You representation makes a lot of sense since it uses just 2 simple rules. A tree is a list that can be:

[]                          #empty tree
[list, number, list]        #non-empty tree

This simplicity makes it easy to write code for and treat things in an uniform way (and without a lot of if statements).

Another equally simple representation is to use tuples instead of lists and/or use None for empty tree.

Another representation would be to put the numbers in leaf nodes directly in the parent node (e.g. to code the subtree under 10 as [3, 10, 17]). This is more compact and gets rid of empty lists but now the logic is more complex, and a tree could be represented 5 different ways:

[]
[list, number, list]
[list, number, number]
[number, number, list]
[number, number, number]

The representation being more complex means you probably need to write more code.

1 Comment

i think i should remove empty braces, because it is breaking the definition of leaf node.
0

There are many ways to represent a tree using lists.

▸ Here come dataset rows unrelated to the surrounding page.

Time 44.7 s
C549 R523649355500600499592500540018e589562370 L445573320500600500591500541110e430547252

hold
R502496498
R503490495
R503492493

You can use a single dimensional list. This works well for full trees with a set number of children. Or for missing children pad the array with None where the child of a leaf node should be. if the current node is at index i, its children will be at index i*2 + 1 and (i+1)*2. your parent will be (i-1)/2.

You could also use the a lisp-like tree representation.

[Root, LEFT_SUB_TREE, RIGHT_SUB_TREE]

you example tree would look like:

[40, [25, [10, 3, 17], [32, 30, 38]], [78, 50, 93]]

leaf nodes don't need to be a list they can just be their value.

This method uses less memory for spare trees than the single dimensional list representation.

It is also easy to make this work for any nary tree as well, with varying number of children per node.

[Root, SUB_TREE_1, SUB_TREE_2, ..., SUB_TREE_n]

2 Comments

As I said above, my base case is return type(tree) != list
The second representation should work quite well for you then. The children of 10: 3 and 7 are not of type list, same with the children of 32 and 78 (i. e) all leaf nodes are not of type list.